Qri already makes some assumptions for a better UX. This adds one more. One that I would say is even less presumptive than inferring "integer" or "string".

As far as I know, .csv has zero concept of NULL. Why should Qri, by default, be stricter?

❯ qri version
0.9.8

❯ qri init
Name of new dataset [scratchx]: 
Format of dataset, csv or json [csv]: 
initialized working directory for new dataset feep/scratchx

❯ subl body.csv

❯ # added some empty fields

❯ cat body.csv
one,two,3
four,five,6
,seven,

❯ qri save
for linked dataset [feep/scratchx]

dataset saved: feep/scratchx@/ipfs/QmfUR89V99nkbC1H5u66Tbzi6HaNRSUPWNkjdWGRz7rQki

❯ # in the future, this generated structure can have nullable by default. =]

❯ cat structure.json
{
 "format": "csv",
 "formatConfig": {
  "lazyQuotes": true
 },
 "qri": "st:0",
 "schema": {
  "items": {
   "items": [
    {
     "title": "field_1",
     "type": "string"
    },
    {
     "title": "field_2",
     "type": "string"
    },
    {
     "title": "field_3",
     "type": "integer"
    }
   ],
   "type": "array"
  },
  "type": "array"
 }
}

❯ qri validate
for linked dataset [feep/scratchx]

0: /2/2: "" type should be integer
feep commented 4 years ago

A bit snipped from a story

It shows what the UX is like for someone who doesn’t care about the difference between NULL and "".

This is what you have to learn as someone who doesn’t care about what a NULL is, but only want to avoid noisy validation errors.

Dense, complicated learning. And decisions about unimportant things, mostly to avoid "None" type should be... errors.

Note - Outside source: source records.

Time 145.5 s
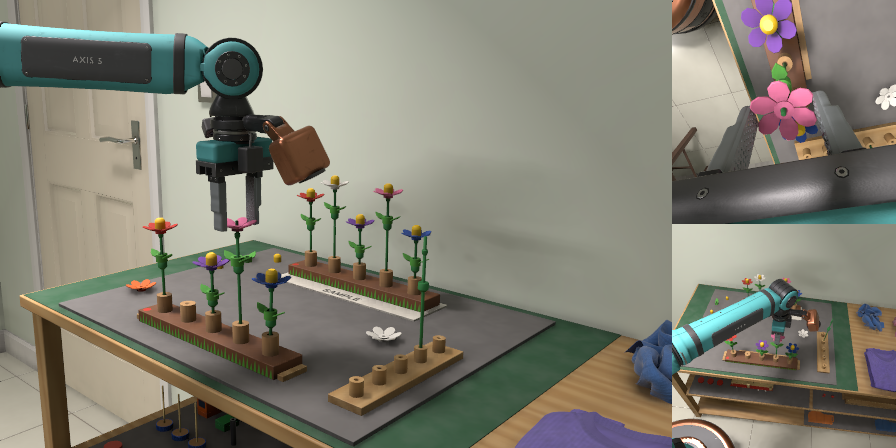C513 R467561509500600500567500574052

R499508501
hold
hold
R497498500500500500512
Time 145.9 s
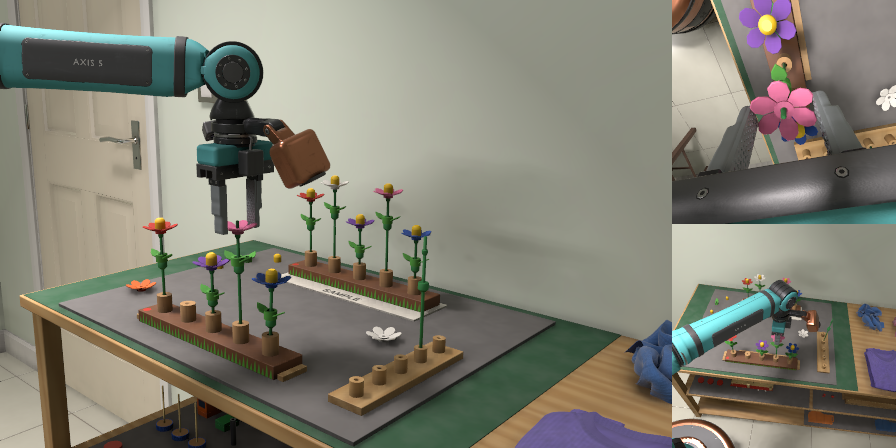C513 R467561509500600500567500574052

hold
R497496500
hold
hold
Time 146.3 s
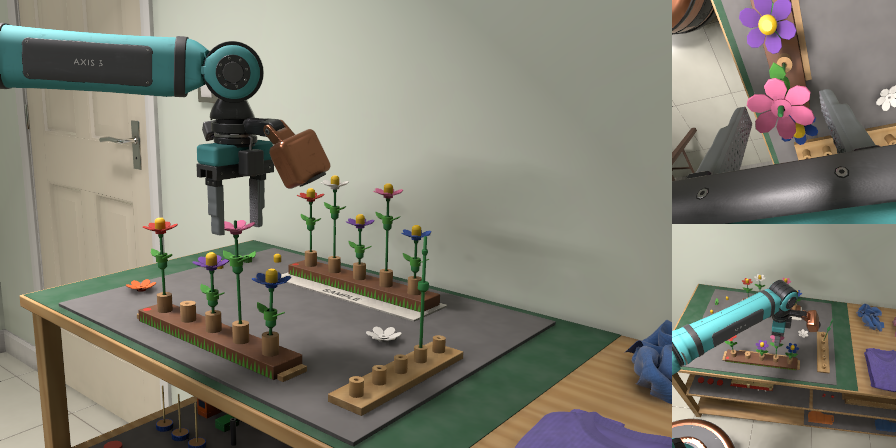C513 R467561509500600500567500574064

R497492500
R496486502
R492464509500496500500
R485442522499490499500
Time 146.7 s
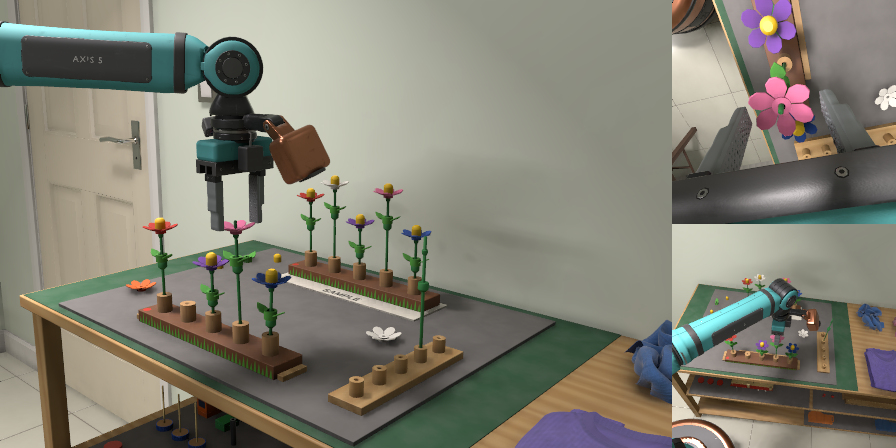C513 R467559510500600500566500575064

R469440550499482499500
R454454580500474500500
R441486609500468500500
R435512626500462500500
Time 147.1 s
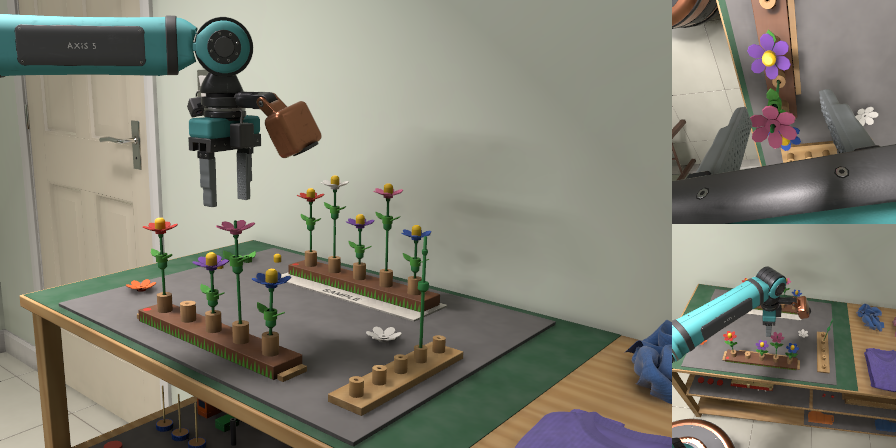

And it is incomplete. The anyOf bits haven’t been written yet. More dense learning.

If "" was nullable in the inferred structure, this could be be avoided.

Or, the time spent in structure.json could be spent on something much more useful like validating that latitude or longitude (or something else critical) are within a valid range.

Story follows:

Structure: structure.json

structure.json is a JSON Schema document used to describe and validate body.csv.

Cut out some copy about field names and other. Not relevant to this issue.

5. 111 errors?

That sounds like a lot of errors. If we do qri validate, every error is a "None" type should be... something besides none.

❯ qri validate  
for linked dataset [feep/ca_state_parks]
0: /32/48: "None" type should be integer  
1: /32/49: "None" type should be integer  
...
111: /xx/xx something something TK rerun

The error line format is Error number: /record(line)/field.

We don’t have any control over this dataset. We don’t even really know what None means in the data. What should we do about it?

Three possibilities:

1: Let Qri flag the errors and ignore them.

We know the "None" type errors exist. If we ignore them without reading, how will we see if there is another kind of error?

2: Convert the None fields to something else, empty or 0.

We don’t know what None means, so how can we know what to convert it to?

3: Tell Qri that None is allowed.

This seems the best option to me. Also, it lets me demonstrate a feature of structure.json. To do this, we want our structure.json to allow None for all the fields. In JSON Schema, that looks something like this (for an integer):

TK update json example
# JSON
"type": ["integer", "string"],  
     "anyOf": [{"type": "integer"}, {"type": "string", "enum": ["None"]}]

You can see an larger example structure.json snippet and the starlark code that was used to generate it in 4, above.

How’d we do?

TK show clean validation
❯ qri validate  

That’s much better. If Qri finds a different error in the future, we will see it instead of losing it in the noise.

Arqu commented 4 years ago

As far as I know, .csv has zero concept of NULL. Why should Qri, by default, be stricter?

This is essentially the root of all the subsequent behavior quirks. To elaborate more on the type-nerdy stuff, the biggest issue is lots of transitions for data/schema between csv > json through Go. What happens is that 'null' type values get defaulted to 'emtpy' kinds of values.

The AllowNullable or however it ends up being called would be a pretty nice band aid around it but the proper solution would be to have a much deeper discussion on what NULL even means in the context of our datasets and how to unify all the behavior around it.

Also thanks a lot for the writeup from above, think this will be super useful for others until we have either of the two things implemented.